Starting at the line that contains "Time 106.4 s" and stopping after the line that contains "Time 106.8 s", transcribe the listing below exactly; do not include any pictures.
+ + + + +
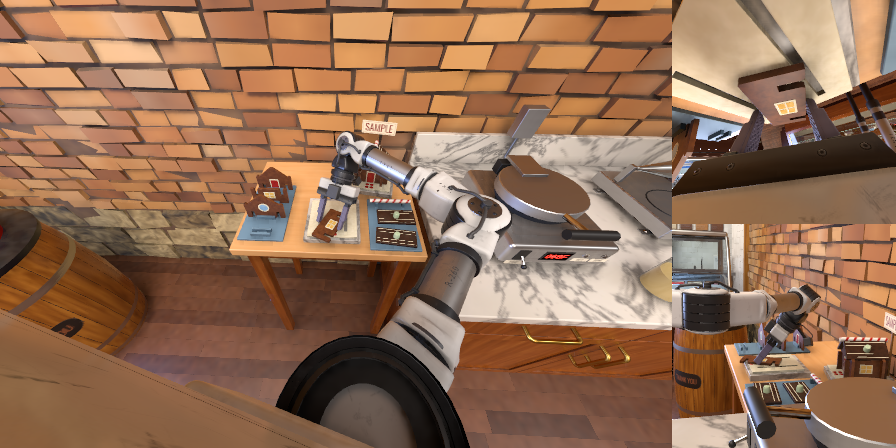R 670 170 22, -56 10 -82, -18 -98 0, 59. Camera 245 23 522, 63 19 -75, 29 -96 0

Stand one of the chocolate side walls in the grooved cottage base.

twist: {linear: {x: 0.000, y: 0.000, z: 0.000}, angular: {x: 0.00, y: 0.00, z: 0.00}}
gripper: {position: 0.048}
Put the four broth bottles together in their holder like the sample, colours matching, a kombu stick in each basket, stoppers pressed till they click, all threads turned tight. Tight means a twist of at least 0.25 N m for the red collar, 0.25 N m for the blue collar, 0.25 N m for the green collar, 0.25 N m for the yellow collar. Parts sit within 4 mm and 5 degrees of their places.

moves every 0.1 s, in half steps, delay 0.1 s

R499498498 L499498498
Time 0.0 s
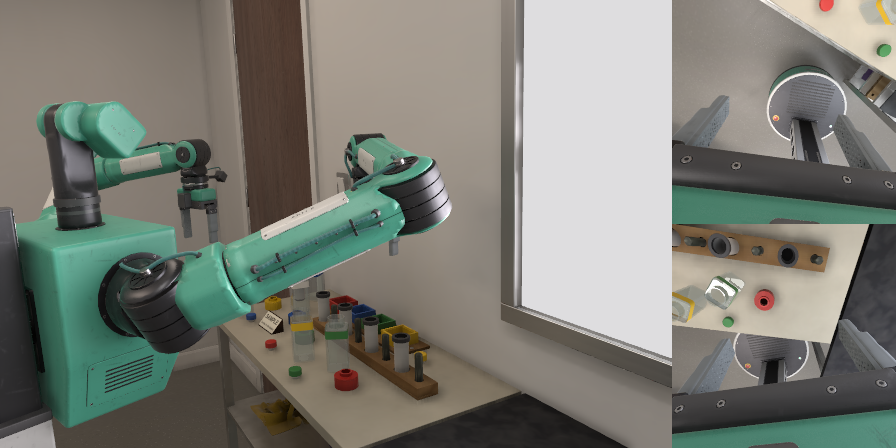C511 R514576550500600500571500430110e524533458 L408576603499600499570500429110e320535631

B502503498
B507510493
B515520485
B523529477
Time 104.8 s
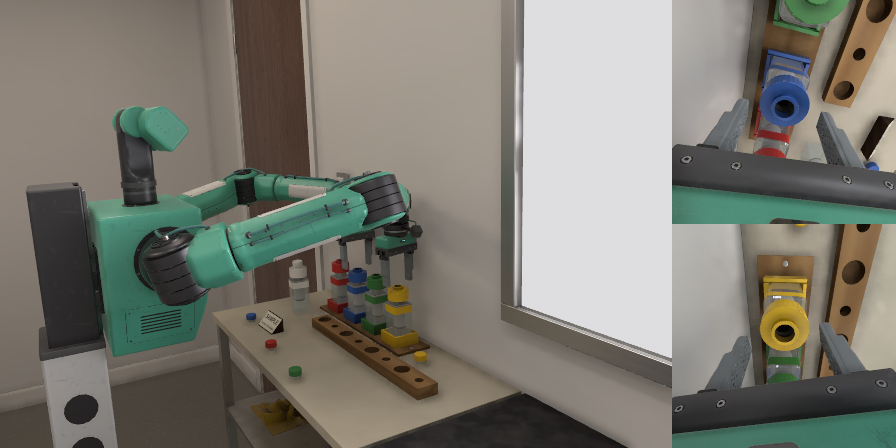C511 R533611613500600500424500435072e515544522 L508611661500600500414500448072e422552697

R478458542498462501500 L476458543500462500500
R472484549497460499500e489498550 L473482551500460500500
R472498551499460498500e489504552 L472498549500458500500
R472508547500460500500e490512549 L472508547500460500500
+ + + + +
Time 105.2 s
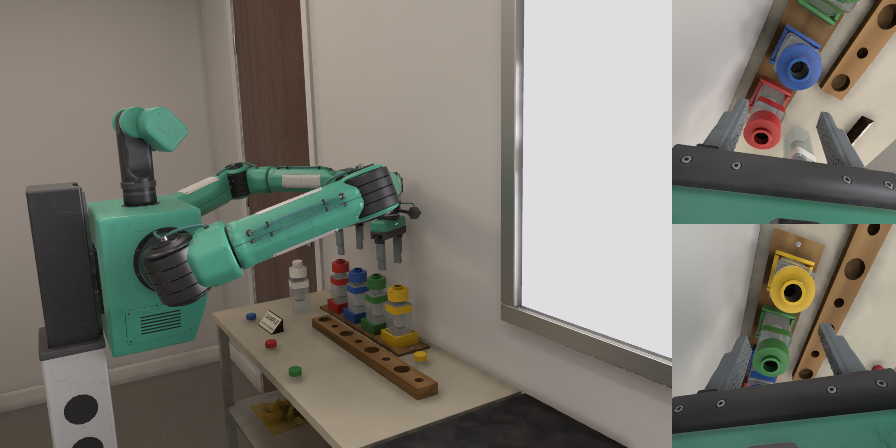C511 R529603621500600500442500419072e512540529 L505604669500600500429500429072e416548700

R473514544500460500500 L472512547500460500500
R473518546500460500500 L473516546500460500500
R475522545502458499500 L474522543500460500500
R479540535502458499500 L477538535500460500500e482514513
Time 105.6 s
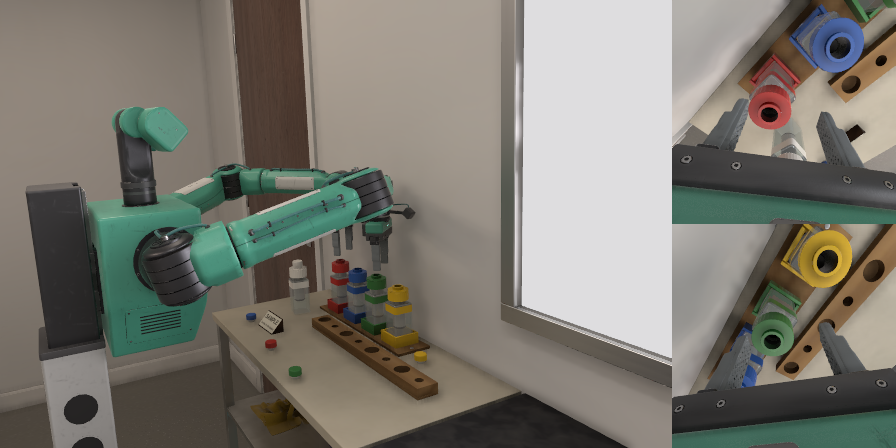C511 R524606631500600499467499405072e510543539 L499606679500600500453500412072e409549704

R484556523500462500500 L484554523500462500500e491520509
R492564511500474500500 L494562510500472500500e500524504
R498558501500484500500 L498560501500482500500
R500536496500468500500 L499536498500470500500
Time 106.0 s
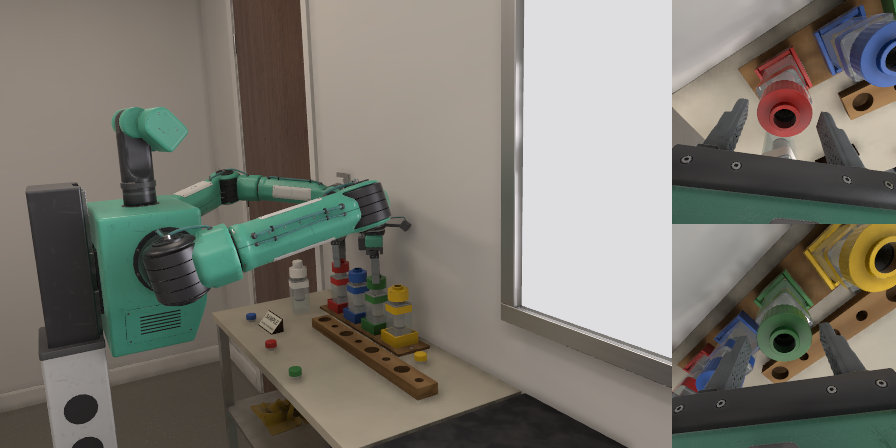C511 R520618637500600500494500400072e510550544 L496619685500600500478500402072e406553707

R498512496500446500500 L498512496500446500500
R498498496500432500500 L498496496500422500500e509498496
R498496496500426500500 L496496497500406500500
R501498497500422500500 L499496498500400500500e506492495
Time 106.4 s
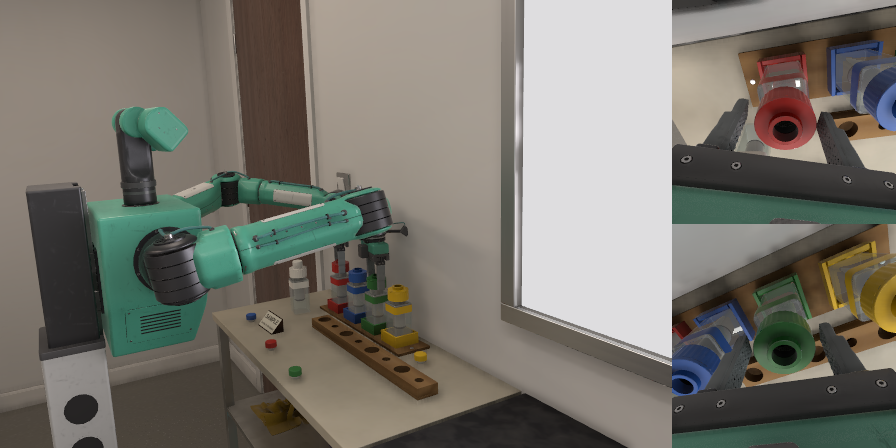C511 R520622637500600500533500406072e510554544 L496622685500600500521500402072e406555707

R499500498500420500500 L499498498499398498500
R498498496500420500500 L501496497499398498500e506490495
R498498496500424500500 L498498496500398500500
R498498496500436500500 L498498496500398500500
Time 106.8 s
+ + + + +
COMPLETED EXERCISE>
Time 106.4 s
C511 R520622637500600500533500406072e510554544 L496622685500600500521500402072e406555707

R499500498500420500500 L499498498499398498500
R498498496500420500500 L501496497499398498500e506490495
R498498496500424500500 L498498496500398500500
R498498496500436500500 L498498496500398500500
Time 106.8 s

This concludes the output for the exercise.